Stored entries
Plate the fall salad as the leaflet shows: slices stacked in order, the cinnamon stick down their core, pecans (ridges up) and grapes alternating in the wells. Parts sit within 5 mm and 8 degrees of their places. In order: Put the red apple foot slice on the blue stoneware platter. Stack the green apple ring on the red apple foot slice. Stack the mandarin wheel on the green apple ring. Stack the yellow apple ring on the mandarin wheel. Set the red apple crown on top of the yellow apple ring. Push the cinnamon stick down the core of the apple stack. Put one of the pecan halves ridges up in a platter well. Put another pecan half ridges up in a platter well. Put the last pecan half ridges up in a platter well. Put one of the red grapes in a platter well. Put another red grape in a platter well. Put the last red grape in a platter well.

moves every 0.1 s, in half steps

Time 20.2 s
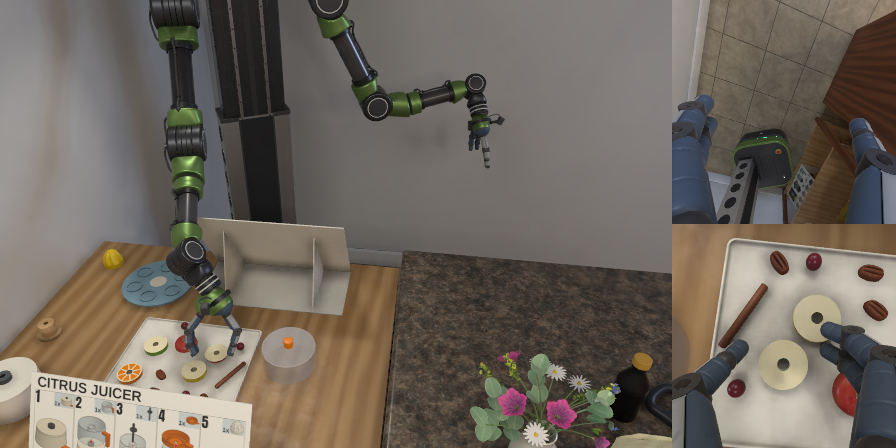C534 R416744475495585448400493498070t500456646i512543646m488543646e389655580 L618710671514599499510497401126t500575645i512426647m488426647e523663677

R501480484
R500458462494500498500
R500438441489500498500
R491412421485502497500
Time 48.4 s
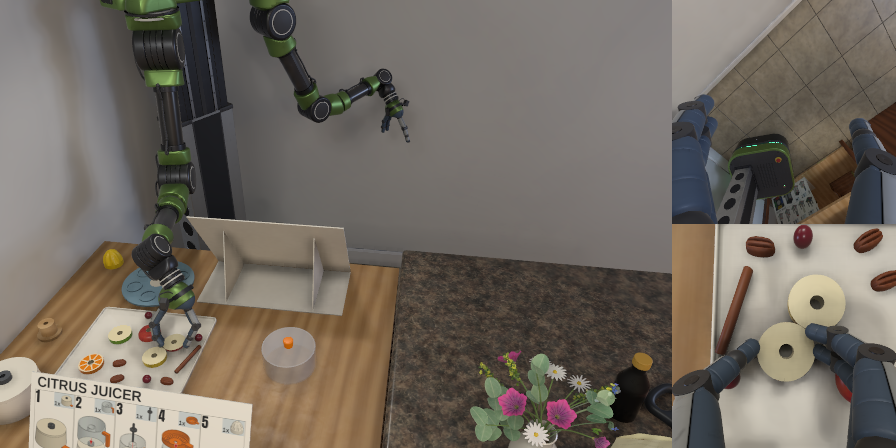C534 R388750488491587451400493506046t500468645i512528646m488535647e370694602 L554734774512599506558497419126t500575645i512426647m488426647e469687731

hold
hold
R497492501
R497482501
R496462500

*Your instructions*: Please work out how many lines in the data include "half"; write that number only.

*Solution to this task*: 2